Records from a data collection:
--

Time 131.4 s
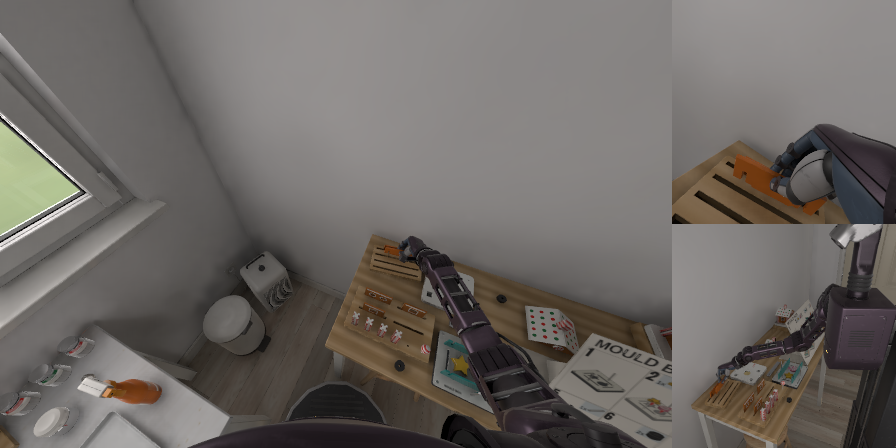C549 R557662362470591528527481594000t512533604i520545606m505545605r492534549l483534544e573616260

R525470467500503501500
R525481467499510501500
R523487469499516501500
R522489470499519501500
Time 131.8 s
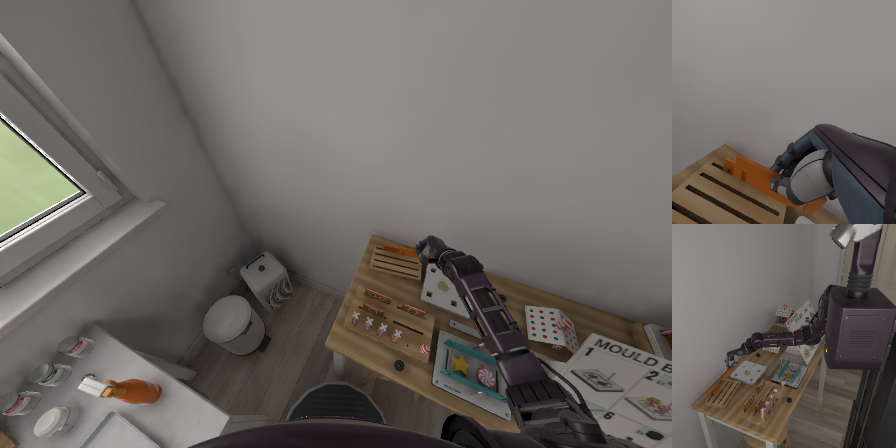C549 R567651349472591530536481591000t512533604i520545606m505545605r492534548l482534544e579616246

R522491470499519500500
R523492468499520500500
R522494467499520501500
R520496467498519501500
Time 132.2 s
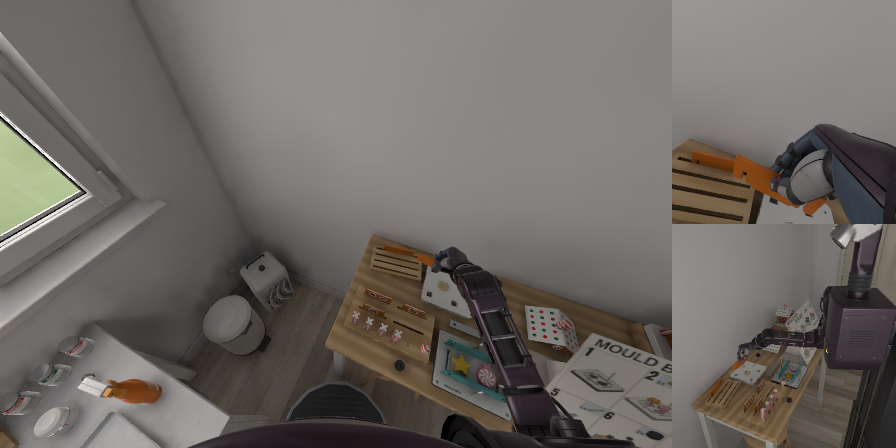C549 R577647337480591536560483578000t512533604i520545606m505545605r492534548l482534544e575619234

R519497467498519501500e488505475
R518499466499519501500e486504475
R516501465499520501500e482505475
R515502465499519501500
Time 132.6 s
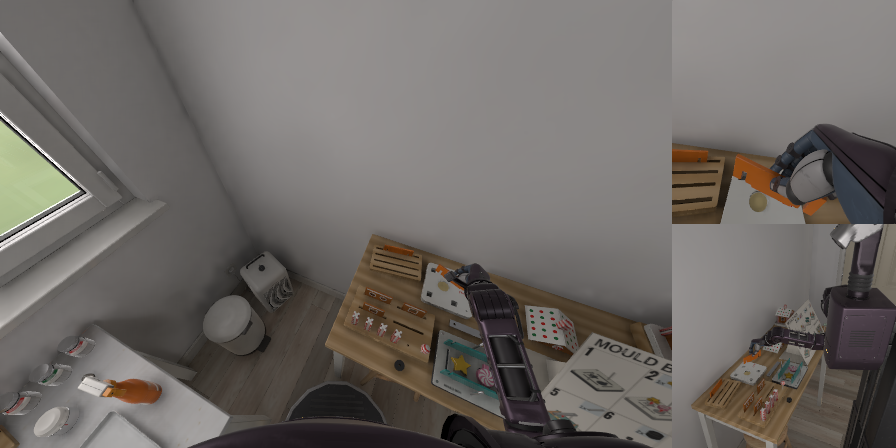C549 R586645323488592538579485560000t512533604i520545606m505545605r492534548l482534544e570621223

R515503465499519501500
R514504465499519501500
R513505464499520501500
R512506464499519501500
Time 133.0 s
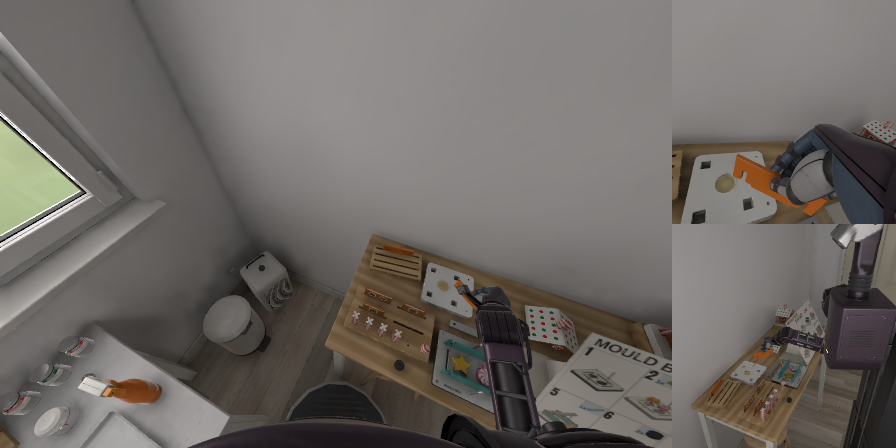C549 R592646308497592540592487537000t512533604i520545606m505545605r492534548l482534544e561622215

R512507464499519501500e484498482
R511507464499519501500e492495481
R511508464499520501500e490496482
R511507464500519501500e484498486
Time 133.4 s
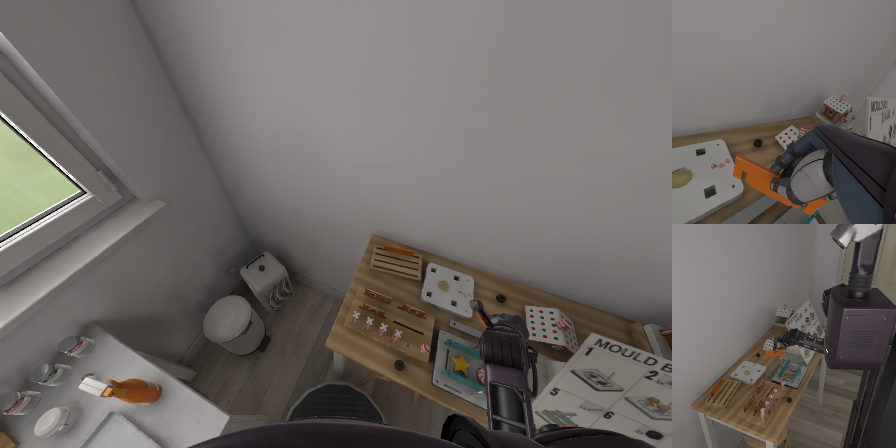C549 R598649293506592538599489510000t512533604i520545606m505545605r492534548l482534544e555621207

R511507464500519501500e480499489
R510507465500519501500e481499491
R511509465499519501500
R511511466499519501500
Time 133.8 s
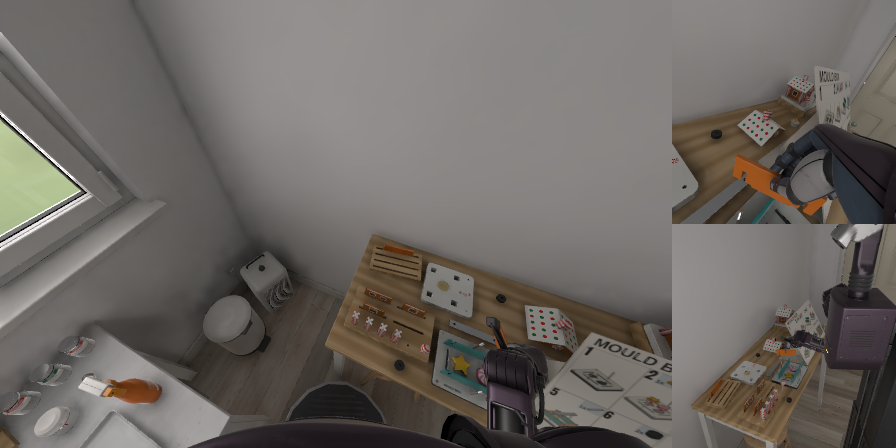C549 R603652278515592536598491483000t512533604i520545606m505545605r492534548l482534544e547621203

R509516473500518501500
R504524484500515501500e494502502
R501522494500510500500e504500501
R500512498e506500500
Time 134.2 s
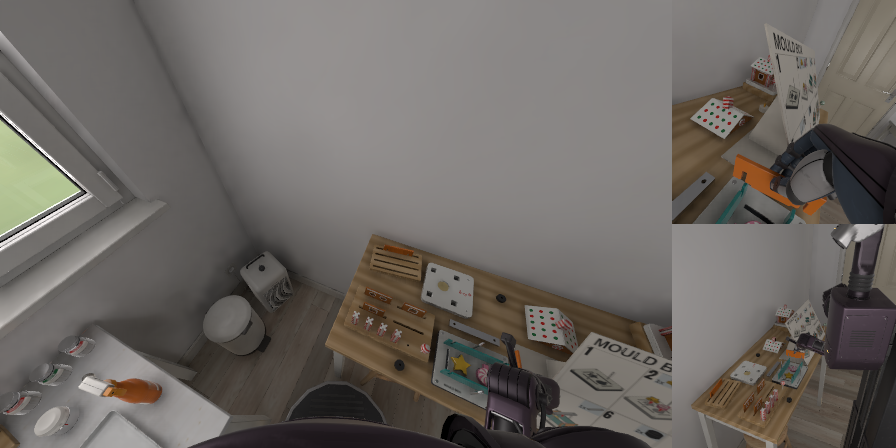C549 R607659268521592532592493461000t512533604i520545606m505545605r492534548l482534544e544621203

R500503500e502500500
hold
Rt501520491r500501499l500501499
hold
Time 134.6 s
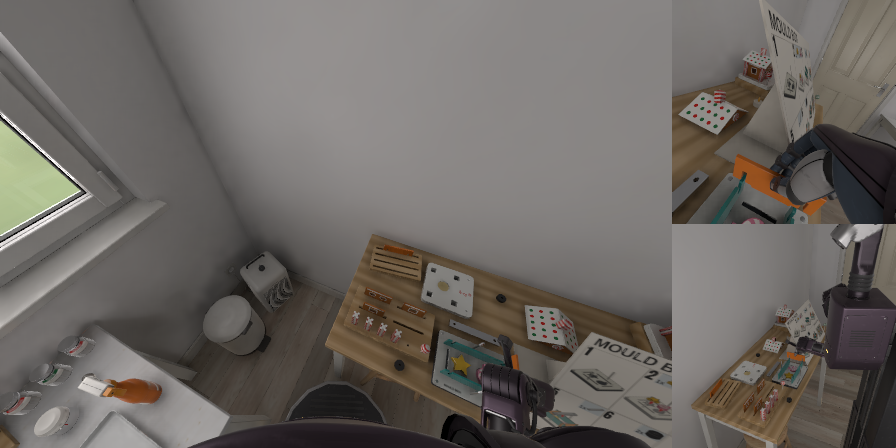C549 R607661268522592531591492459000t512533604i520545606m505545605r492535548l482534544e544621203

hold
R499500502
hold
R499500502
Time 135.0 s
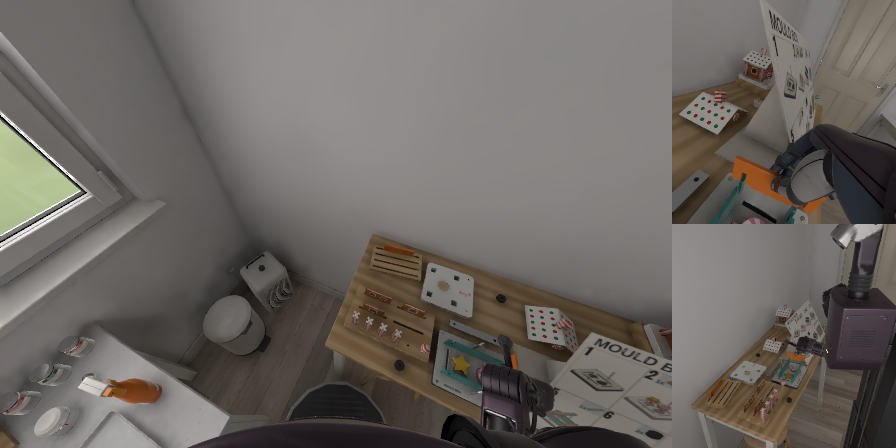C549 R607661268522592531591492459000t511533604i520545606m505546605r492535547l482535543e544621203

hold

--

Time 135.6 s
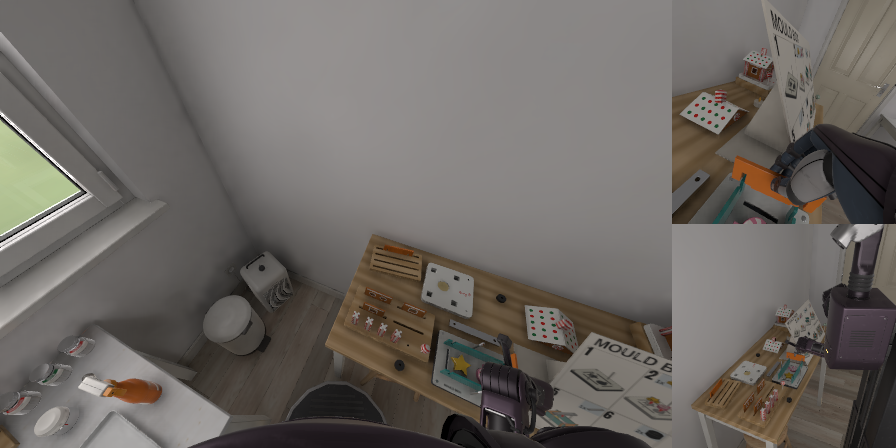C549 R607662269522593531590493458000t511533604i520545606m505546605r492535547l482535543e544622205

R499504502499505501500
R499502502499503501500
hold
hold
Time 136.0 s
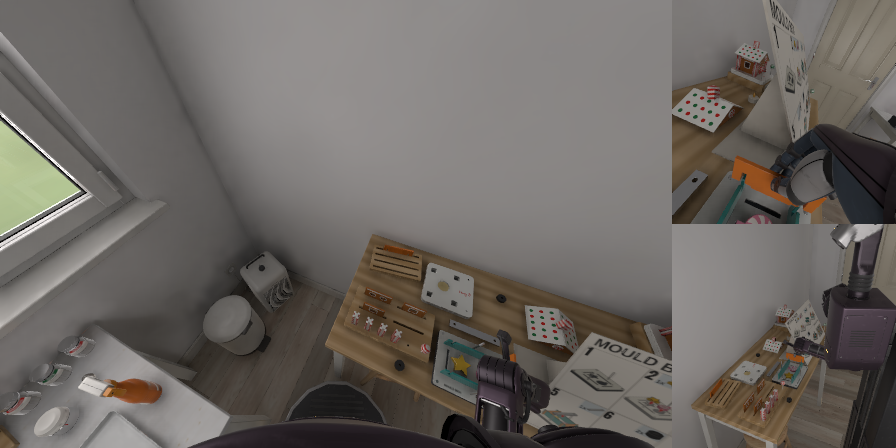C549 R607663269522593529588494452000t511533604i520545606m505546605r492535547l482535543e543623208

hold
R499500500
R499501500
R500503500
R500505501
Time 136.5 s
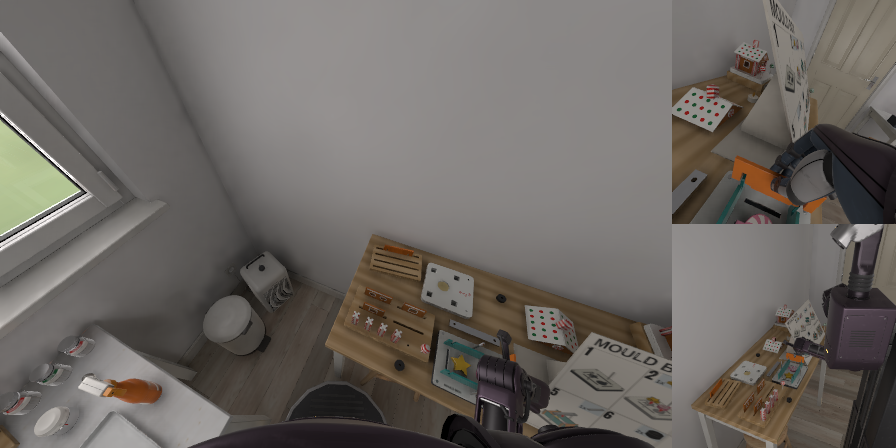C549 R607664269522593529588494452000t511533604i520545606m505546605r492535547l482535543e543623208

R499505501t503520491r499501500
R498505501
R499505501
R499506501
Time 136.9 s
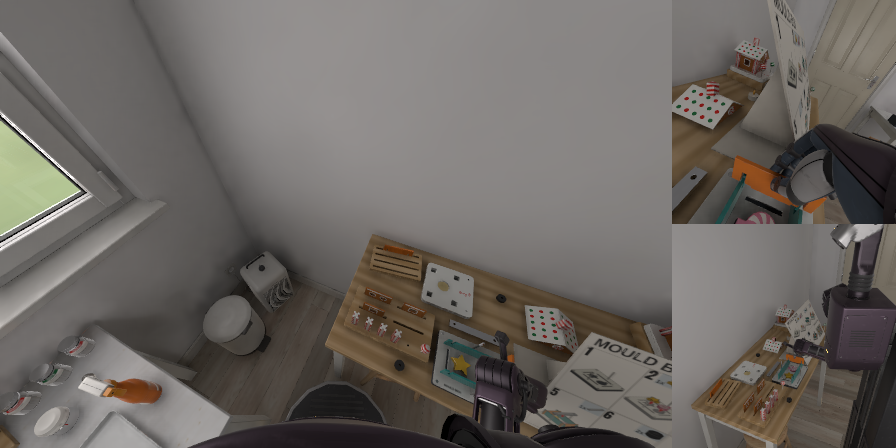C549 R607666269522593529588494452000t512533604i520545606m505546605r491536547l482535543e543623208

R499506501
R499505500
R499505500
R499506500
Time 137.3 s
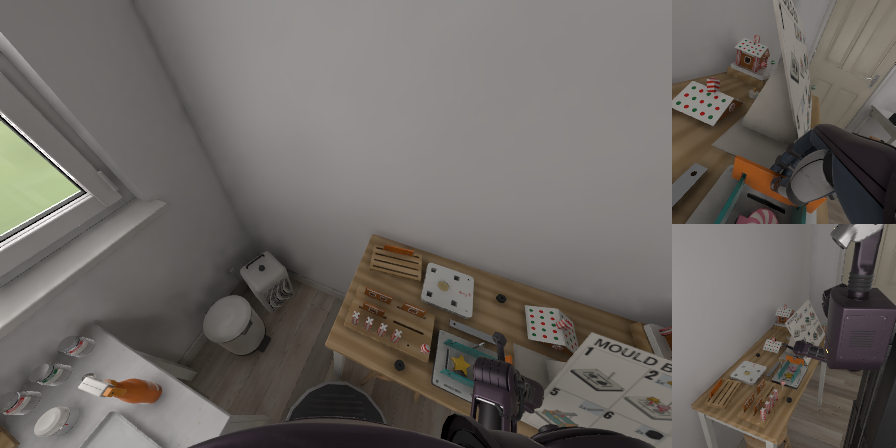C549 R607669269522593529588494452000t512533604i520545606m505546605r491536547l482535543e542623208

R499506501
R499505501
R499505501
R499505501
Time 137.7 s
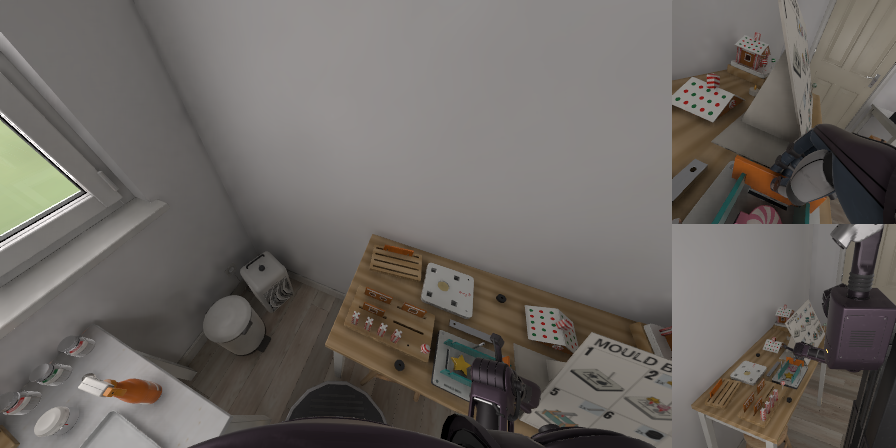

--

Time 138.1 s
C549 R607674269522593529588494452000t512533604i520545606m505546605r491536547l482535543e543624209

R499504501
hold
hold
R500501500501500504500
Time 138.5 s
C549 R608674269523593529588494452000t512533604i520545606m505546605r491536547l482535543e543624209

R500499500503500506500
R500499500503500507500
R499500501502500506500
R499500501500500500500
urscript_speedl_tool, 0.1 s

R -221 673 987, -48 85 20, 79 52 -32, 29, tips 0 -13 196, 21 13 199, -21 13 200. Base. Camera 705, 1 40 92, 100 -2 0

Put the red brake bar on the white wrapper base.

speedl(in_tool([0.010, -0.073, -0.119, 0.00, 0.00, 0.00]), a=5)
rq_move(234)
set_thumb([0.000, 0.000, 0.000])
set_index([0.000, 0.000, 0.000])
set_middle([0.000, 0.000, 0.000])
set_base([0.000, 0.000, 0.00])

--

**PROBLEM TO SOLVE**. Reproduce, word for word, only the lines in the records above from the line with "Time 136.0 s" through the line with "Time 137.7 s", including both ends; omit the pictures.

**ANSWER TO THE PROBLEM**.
Time 136.0 s
C549 R607663269522593529588494452000t511533604i520545606m505546605r492535547l482535543e543623208

hold
R499500500
R499501500
R500503500
R500505501
Time 136.5 s
C549 R607664269522593529588494452000t511533604i520545606m505546605r492535547l482535543e543623208

R499505501t503520491r499501500
R498505501
R499505501
R499506501
Time 136.9 s
C549 R607666269522593529588494452000t512533604i520545606m505546605r491536547l482535543e543623208

R499506501
R499505500
R499505500
R499506500
Time 137.3 s
C549 R607669269522593529588494452000t512533604i520545606m505546605r491536547l482535543e542623208

R499506501
R499505501
R499505501
R499505501
Time 137.7 s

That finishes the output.